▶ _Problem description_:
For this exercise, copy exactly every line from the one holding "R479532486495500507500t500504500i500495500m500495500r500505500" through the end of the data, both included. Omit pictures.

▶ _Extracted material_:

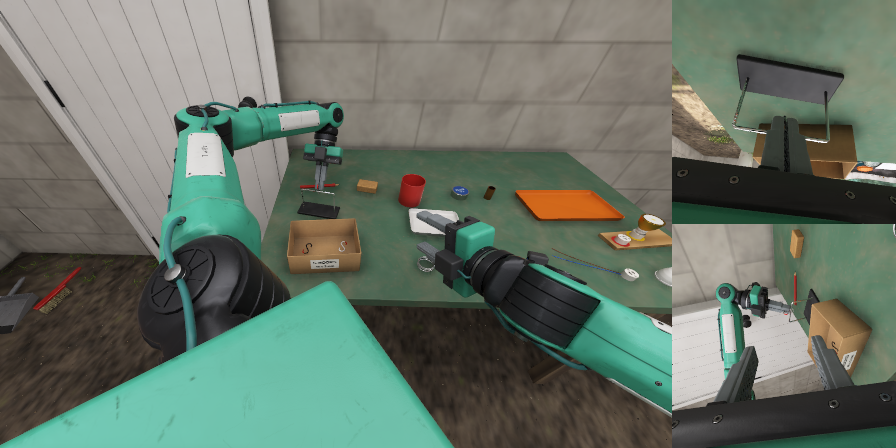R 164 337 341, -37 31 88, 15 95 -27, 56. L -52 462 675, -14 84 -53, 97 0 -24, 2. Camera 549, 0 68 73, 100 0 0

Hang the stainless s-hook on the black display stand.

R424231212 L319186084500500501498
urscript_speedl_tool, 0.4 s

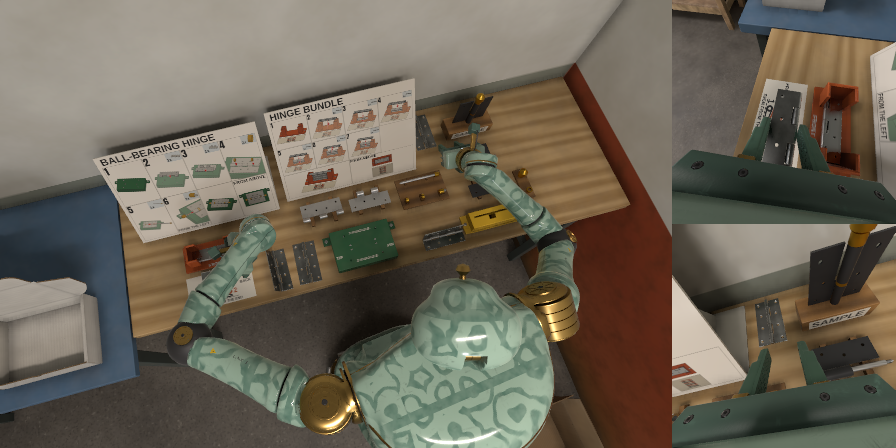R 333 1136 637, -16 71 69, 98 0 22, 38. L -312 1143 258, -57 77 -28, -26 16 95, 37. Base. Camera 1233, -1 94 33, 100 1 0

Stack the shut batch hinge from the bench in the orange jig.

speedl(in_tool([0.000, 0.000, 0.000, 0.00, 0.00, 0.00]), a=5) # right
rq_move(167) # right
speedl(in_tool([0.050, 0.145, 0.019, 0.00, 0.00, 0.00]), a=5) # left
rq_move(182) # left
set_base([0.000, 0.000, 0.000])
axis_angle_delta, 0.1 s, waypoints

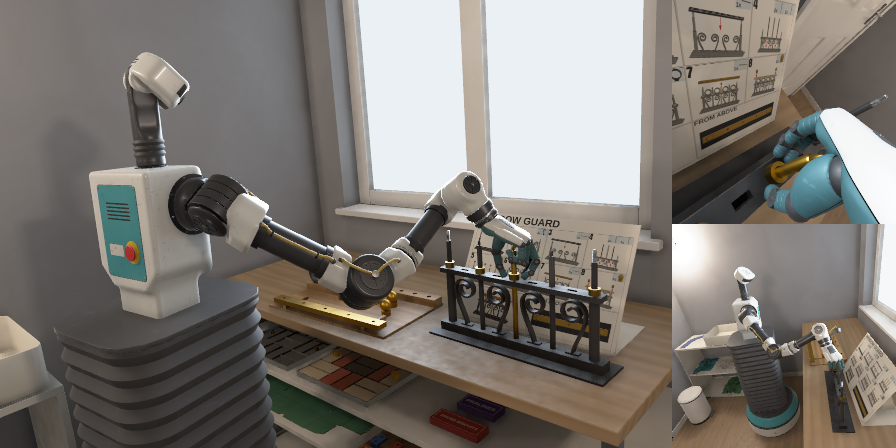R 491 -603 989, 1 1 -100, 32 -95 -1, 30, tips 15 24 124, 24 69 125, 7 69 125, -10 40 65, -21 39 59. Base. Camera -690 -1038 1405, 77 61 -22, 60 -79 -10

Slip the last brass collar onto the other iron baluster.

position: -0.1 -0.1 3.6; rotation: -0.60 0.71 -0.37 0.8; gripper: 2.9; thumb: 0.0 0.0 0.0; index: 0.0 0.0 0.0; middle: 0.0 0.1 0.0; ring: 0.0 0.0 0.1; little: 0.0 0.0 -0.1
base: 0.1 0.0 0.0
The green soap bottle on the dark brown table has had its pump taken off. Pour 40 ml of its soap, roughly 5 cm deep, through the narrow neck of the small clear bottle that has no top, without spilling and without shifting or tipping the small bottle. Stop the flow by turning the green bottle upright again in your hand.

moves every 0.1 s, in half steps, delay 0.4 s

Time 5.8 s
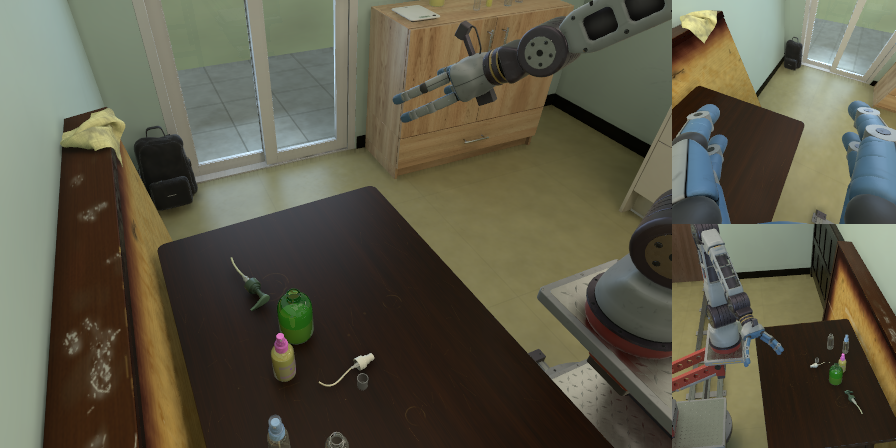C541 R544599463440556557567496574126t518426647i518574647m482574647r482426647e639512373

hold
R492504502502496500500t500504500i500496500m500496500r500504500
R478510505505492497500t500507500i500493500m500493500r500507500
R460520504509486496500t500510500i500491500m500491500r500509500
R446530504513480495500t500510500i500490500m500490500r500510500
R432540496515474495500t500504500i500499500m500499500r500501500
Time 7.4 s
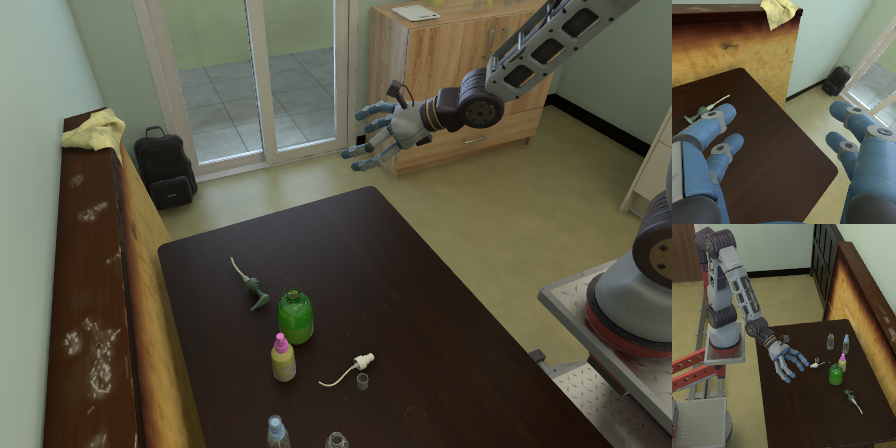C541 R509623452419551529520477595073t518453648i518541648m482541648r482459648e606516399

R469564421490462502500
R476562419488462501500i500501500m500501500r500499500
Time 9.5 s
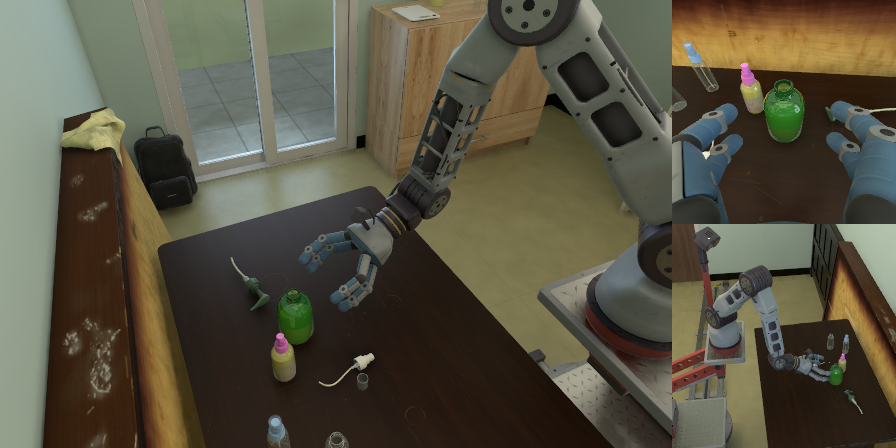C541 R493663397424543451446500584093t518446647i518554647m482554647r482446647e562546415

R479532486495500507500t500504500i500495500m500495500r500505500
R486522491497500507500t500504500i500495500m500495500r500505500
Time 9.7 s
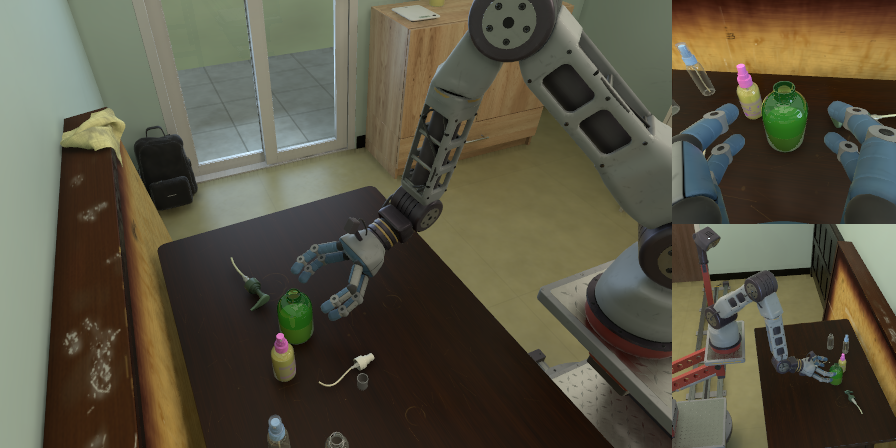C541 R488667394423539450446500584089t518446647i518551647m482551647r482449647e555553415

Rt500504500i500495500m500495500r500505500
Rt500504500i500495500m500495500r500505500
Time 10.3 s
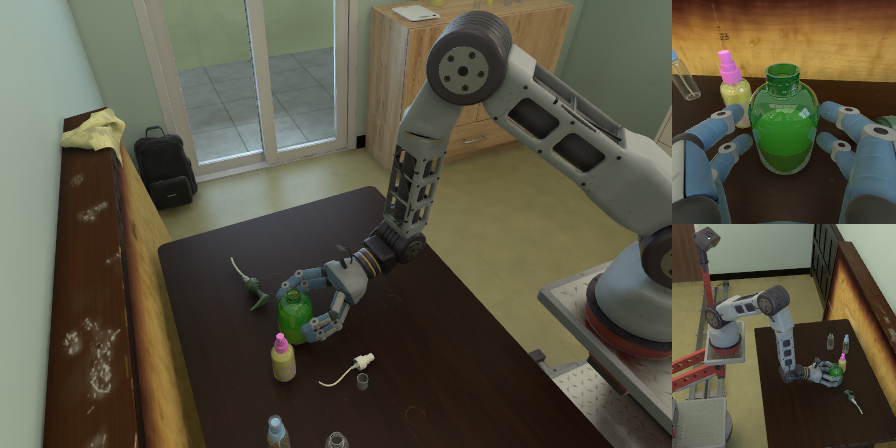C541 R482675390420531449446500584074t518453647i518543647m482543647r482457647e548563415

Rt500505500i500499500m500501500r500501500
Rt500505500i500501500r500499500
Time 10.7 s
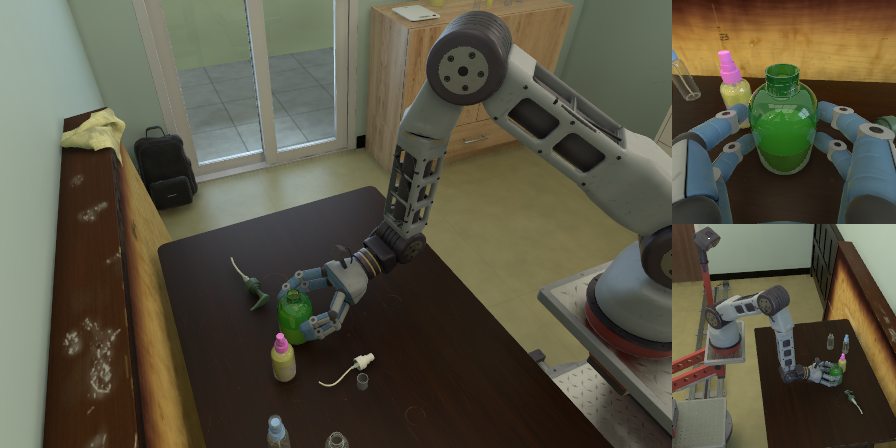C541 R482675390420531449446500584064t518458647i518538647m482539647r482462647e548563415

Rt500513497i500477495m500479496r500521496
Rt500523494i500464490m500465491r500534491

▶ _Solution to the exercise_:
R479532486495500507500t500504500i500495500m500495500r500505500
R486522491497500507500t500504500i500495500m500495500r500505500
Time 9.7 s
C541 R488667394423539450446500584089t518446647i518551647m482551647r482449647e555553415

Rt500504500i500495500m500495500r500505500
Rt500504500i500495500m500495500r500505500
Time 10.3 s
C541 R482675390420531449446500584074t518453647i518543647m482543647r482457647e548563415

Rt500505500i500499500m500501500r500501500
Rt500505500i500501500r500499500
Time 10.7 s
C541 R482675390420531449446500584064t518458647i518538647m482539647r482462647e548563415

Rt500513497i500477495m500479496r500521496
Rt500523494i500464490m500465491r500534491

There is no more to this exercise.